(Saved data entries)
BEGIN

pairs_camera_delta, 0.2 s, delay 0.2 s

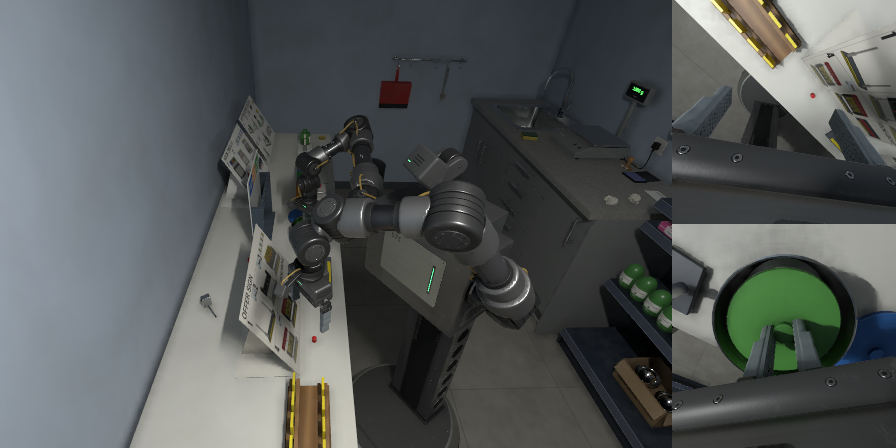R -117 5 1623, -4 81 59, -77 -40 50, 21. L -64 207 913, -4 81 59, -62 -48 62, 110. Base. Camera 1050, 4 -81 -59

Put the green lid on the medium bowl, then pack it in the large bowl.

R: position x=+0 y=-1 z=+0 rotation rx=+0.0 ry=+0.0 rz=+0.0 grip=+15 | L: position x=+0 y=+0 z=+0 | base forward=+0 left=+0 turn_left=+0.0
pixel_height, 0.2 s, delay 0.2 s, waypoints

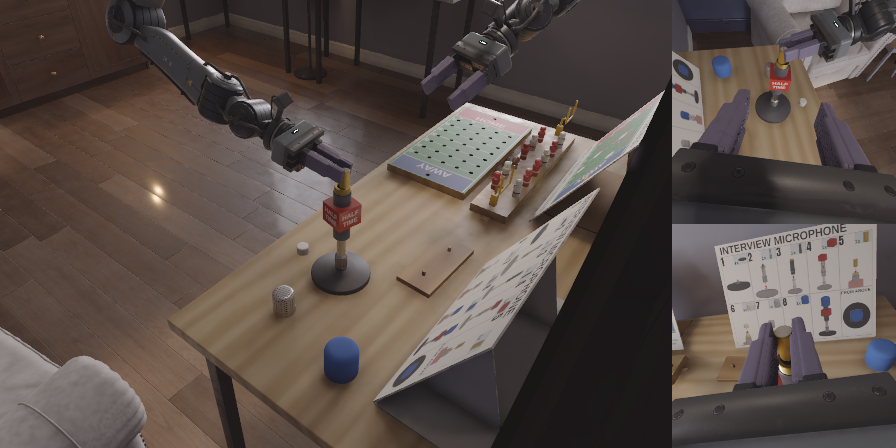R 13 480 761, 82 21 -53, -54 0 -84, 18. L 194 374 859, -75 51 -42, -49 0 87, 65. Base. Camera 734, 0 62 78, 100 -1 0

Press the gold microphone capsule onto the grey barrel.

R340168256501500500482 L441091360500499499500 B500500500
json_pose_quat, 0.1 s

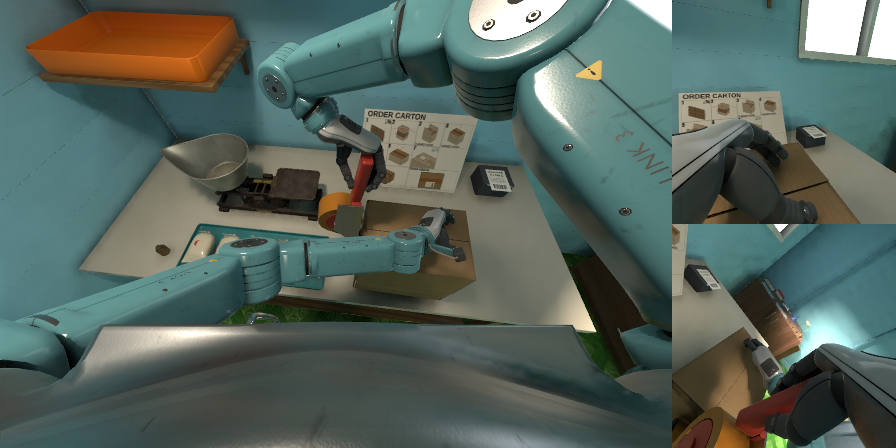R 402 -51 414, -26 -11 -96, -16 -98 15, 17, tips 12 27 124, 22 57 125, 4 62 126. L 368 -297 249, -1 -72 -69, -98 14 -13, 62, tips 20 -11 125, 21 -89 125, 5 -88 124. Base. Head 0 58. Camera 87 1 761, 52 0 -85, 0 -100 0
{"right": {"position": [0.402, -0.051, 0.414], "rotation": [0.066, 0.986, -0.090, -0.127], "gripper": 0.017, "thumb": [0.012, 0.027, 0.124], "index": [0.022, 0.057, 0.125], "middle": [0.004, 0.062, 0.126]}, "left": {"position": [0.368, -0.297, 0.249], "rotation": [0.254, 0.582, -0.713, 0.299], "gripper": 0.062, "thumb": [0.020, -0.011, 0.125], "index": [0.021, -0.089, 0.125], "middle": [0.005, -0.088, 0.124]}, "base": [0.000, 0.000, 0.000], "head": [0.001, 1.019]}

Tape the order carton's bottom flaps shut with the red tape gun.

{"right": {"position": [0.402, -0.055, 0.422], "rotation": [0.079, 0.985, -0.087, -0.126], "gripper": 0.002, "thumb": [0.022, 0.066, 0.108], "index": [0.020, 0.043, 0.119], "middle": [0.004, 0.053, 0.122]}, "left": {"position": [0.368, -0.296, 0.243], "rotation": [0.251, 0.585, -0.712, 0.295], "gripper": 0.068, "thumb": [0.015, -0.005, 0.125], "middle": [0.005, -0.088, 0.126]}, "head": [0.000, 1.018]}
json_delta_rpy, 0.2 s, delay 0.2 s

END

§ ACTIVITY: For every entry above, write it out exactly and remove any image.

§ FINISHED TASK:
pairs_camera_delta, 0.2 s, delay 0.2 s

R -117 5 1623, -4 81 59, -77 -40 50, 21. L -64 207 913, -4 81 59, -62 -48 62, 110. Base. Camera 1050, 4 -81 -59

Put the green lid on the medium bowl, then pack it in the large bowl.

R: position x=+0 y=-1 z=+0 rotation rx=+0.0 ry=+0.0 rz=+0.0 grip=+15 | L: position x=+0 y=+0 z=+0 | base forward=+0 left=+0 turn_left=+0.0
pixel_height, 0.2 s, delay 0.2 s, waypoints

R 13 480 761, 82 21 -53, -54 0 -84, 18. L 194 374 859, -75 51 -42, -49 0 87, 65. Base. Camera 734, 0 62 78, 100 -1 0

Press the gold microphone capsule onto the grey barrel.

R340168256501500500482 L441091360500499499500 B500500500
json_pose_quat, 0.1 s

R 402 -51 414, -26 -11 -96, -16 -98 15, 17, tips 12 27 124, 22 57 125, 4 62 126. L 368 -297 249, -1 -72 -69, -98 14 -13, 62, tips 20 -11 125, 21 -89 125, 5 -88 124. Base. Head 0 58. Camera 87 1 761, 52 0 -85, 0 -100 0
{"right": {"position": [0.402, -0.051, 0.414], "rotation": [0.066, 0.986, -0.090, -0.127], "gripper": 0.017, "thumb": [0.012, 0.027, 0.124], "index": [0.022, 0.057, 0.125], "middle": [0.004, 0.062, 0.126]}, "left": {"position": [0.368, -0.297, 0.249], "rotation": [0.254, 0.582, -0.713, 0.299], "gripper": 0.062, "thumb": [0.020, -0.011, 0.125], "index": [0.021, -0.089, 0.125], "middle": [0.005, -0.088, 0.124]}, "base": [0.000, 0.000, 0.000], "head": [0.001, 1.019]}

Tape the order carton's bottom flaps shut with the red tape gun.

{"right": {"position": [0.402, -0.055, 0.422], "rotation": [0.079, 0.985, -0.087, -0.126], "gripper": 0.002, "thumb": [0.022, 0.066, 0.108], "index": [0.020, 0.043, 0.119], "middle": [0.004, 0.053, 0.122]}, "left": {"position": [0.368, -0.296, 0.243], "rotation": [0.251, 0.585, -0.712, 0.295], "gripper": 0.068, "thumb": [0.015, -0.005, 0.125], "middle": [0.005, -0.088, 0.126]}, "head": [0.000, 1.018]}
json_delta_rpy, 0.2 s, delay 0.2 s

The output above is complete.